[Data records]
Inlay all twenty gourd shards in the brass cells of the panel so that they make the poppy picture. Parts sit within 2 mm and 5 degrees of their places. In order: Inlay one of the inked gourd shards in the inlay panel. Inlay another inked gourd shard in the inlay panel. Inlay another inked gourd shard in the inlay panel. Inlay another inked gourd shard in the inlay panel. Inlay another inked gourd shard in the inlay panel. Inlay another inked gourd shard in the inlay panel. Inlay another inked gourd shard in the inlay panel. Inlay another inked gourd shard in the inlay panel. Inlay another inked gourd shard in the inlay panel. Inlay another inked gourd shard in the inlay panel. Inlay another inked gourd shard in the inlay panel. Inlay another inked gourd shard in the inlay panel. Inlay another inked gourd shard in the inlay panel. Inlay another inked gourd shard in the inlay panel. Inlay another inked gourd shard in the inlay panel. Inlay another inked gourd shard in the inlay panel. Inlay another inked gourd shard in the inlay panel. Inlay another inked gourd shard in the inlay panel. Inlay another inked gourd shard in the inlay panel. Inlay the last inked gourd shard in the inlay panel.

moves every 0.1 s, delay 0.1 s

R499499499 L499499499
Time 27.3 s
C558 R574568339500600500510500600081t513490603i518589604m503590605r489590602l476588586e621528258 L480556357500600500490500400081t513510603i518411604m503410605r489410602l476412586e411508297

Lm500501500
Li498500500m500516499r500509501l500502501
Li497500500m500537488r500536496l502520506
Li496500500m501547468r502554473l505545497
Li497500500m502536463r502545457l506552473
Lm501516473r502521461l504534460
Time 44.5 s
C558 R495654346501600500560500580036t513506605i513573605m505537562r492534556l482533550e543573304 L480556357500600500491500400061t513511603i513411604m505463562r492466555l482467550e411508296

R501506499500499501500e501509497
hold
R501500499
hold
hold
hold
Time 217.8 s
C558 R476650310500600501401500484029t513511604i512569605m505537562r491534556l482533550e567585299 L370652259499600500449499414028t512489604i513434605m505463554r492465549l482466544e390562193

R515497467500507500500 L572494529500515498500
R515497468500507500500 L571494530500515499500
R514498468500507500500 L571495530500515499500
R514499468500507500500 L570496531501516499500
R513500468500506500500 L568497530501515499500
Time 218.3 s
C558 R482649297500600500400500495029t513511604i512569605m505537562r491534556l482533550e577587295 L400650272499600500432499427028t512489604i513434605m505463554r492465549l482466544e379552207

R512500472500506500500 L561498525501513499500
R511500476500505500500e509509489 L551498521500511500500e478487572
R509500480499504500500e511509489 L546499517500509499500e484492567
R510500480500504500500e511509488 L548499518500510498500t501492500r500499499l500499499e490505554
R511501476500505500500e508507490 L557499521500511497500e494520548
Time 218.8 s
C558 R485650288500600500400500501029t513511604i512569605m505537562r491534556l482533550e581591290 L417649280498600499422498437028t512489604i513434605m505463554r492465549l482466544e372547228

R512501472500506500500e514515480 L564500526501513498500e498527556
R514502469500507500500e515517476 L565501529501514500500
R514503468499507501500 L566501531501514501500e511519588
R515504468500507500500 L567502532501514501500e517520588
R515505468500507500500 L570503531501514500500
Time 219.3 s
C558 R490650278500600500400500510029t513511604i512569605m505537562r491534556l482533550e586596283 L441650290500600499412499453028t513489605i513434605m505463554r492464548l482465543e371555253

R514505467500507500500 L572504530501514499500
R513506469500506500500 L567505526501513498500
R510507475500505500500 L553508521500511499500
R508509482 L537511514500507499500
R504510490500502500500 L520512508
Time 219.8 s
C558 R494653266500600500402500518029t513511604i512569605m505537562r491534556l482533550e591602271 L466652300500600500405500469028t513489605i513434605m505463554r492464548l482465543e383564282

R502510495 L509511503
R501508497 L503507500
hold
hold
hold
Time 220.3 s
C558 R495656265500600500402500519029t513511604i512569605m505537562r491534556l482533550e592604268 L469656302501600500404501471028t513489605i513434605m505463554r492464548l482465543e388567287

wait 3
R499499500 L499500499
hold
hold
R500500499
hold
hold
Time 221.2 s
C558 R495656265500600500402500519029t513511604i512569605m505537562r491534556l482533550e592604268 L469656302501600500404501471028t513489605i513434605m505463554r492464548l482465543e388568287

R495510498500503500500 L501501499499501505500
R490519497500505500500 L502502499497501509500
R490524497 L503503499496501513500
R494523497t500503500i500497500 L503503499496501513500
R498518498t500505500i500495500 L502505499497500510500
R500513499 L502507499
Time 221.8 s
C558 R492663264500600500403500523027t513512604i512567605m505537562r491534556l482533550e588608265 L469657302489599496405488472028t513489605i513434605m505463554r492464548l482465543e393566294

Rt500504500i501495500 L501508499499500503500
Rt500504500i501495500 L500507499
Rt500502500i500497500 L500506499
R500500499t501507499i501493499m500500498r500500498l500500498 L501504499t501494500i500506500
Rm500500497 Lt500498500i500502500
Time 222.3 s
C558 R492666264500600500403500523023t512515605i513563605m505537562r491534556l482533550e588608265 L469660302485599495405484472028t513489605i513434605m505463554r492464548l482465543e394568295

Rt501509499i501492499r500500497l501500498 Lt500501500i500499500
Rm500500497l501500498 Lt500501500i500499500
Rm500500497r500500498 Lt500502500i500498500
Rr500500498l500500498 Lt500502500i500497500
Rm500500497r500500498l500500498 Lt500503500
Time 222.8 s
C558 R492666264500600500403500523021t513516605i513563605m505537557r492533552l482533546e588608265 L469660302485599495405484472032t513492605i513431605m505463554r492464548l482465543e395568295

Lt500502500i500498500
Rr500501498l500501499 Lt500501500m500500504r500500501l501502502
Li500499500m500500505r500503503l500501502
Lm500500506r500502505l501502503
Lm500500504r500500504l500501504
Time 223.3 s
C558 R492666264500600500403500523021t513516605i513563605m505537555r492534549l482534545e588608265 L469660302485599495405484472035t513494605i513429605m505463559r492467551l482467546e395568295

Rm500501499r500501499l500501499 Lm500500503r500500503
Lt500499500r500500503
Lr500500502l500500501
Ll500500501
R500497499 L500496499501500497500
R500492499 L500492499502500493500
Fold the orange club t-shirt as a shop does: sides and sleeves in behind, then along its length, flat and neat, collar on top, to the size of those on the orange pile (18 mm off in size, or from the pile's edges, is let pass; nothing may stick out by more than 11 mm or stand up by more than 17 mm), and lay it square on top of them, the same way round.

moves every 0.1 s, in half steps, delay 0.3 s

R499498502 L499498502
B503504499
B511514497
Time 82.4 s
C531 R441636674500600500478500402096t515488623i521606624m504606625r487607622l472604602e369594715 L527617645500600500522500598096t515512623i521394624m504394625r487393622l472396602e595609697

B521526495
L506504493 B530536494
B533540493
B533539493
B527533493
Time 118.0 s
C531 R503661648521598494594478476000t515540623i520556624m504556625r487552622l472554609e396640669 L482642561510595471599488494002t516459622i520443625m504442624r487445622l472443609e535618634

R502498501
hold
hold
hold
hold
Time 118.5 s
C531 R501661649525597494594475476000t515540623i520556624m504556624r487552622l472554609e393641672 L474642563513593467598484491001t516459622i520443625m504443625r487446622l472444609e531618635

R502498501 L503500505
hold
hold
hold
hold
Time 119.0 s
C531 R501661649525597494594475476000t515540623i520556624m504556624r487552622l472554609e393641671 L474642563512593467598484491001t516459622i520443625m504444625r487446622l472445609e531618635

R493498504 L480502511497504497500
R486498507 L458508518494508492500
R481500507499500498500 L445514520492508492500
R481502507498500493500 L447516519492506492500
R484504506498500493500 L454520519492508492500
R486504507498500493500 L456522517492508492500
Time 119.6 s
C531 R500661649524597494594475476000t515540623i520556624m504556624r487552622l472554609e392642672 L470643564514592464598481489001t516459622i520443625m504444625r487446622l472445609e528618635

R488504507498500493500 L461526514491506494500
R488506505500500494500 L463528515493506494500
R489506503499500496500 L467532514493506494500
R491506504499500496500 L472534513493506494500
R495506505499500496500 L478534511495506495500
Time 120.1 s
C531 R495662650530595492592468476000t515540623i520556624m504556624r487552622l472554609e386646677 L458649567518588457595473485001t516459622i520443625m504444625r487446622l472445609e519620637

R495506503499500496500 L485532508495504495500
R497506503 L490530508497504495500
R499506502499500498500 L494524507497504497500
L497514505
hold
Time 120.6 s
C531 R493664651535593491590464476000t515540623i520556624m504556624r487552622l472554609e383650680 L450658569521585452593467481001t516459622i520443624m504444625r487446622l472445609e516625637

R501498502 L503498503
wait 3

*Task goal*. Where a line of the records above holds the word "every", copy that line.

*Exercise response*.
moves every 0.1 s, delay 0.1 s
moves every 0.1 s, in half steps, delay 0.3 s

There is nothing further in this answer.